The Islamic State terror group claimed that it had seized control of the city of Ramadi Sunday in what would be the biggest loss for Iraqi forces since the beginning of U.S. airstrikes targeting extremists this past September.
The Associated Press reported that Iraqi forces had dropped their weapons and fled their positions in an apparent reprise of the fall of Mosul, which catapulted the group commonly known as ISIS into the international spotlight last summer.
Bodies, some burned, littered the streets as local officials reported the militants carried out mass killings of Iraqi security forces and civilians. Online video showed Humvees, trucks and other equipment speeding out of Ramadi, with soldiers gripping onto their sides.
Muhannad Haimour, a spokesman for the provincial governor of Anbar, said Monday that around 500 civilians and Iraqi soldiers are estimated to have been killed over the last few days, while approximately 8,000 had fled the city.
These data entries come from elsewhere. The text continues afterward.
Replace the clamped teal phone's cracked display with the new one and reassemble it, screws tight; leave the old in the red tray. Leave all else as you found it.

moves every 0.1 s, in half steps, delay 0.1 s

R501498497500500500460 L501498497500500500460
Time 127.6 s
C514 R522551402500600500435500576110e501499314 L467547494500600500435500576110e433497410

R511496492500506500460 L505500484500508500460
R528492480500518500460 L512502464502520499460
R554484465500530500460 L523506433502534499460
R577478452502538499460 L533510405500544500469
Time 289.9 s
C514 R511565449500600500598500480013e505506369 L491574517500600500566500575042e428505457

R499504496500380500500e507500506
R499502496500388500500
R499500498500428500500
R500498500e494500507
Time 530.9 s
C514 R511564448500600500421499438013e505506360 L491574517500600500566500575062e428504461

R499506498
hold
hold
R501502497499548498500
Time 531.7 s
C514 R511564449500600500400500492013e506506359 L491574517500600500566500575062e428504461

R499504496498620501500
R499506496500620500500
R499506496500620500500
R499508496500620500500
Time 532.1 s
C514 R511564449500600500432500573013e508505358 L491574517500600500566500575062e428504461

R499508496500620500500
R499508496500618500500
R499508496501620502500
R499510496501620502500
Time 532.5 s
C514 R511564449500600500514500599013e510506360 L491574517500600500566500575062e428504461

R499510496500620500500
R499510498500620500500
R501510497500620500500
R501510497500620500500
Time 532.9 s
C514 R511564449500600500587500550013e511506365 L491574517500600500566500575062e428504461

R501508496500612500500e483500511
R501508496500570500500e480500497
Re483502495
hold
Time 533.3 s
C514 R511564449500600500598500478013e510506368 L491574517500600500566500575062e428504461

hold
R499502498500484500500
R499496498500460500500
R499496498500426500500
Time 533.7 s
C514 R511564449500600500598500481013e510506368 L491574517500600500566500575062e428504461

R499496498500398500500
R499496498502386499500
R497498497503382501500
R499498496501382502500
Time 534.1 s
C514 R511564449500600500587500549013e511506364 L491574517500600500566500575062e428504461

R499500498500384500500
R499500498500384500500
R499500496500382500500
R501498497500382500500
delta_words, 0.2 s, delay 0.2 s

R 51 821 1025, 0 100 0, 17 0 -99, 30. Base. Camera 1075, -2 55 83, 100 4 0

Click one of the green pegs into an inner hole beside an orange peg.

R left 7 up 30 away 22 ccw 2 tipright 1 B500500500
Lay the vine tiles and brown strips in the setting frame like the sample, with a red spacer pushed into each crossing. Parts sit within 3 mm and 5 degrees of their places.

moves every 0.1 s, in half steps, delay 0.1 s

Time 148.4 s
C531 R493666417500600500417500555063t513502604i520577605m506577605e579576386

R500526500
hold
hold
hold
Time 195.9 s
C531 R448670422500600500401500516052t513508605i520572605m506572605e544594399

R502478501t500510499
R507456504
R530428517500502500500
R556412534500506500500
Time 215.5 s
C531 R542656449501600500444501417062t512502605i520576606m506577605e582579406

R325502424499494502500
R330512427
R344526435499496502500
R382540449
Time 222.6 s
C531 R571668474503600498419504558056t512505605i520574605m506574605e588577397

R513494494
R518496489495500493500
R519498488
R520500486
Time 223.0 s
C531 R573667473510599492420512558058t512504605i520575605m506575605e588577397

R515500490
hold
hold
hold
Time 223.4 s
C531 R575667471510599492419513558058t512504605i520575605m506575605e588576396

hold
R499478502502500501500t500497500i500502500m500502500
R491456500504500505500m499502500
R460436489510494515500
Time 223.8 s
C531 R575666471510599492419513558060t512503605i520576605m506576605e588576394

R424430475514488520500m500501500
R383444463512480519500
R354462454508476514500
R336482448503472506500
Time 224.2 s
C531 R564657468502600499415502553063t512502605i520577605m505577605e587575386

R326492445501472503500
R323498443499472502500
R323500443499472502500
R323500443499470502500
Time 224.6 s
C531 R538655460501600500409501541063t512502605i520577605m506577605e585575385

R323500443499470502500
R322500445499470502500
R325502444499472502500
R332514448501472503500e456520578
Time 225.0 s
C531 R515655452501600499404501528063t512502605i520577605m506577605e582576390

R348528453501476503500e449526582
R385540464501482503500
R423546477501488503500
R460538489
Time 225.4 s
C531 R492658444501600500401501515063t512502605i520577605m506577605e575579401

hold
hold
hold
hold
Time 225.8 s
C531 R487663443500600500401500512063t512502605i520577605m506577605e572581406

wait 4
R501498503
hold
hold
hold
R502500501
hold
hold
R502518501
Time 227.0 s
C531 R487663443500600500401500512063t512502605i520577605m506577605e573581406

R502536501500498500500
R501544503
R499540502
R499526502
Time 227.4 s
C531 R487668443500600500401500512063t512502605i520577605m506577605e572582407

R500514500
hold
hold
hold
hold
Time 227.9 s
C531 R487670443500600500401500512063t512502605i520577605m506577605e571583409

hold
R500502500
He said the figure is in addition to the enormous exodus in April, when the U.N. said as many as 114,000 residents fled from Ramadi and surrounding villages at the height of the violence.
"Ramadi has fallen," Haimour had told AP Sunday. "The city was completely taken. ... The military is fleeing."
"Ramadi has been contested since last summer and ISIL now has the advantage," Navy Commander Elissa Smith, using another acronym for ISIS, said late Sunday. "We have always known the fight would be long and difficult, particularly in Anbar [province]."
Smith said that the U.S. would continue to support Iraqi forces with airstrikes and added, "The loss of Ramadi does not mean the tide of the campaign has turned, and we have long said that there would be ebbs and flows on the battlefield. If lost, that just means the coalition will have to support Iraqi forces to take it back later."
Secretary of State John Kerry, speaking in South Korea, called Ramadi a "target of opportunity" for extremists, but said he was confident that ISIS' gains could be reversed in the coming days. Kerry also said that he's long said the fight against the militant group would be a long one, and that it would be tough in the Anbar province of western Iraq where Iraqi security forces are not built up.
The U.S.-led coalition said Sunday it had conducted seven airstrikes in Ramadi in the last 24 hours. "It is a fluid and contested battlefield," said Army Col. Steve Warren, a Pentagon spokesman. "We are supporting (the Iraqis) with air power."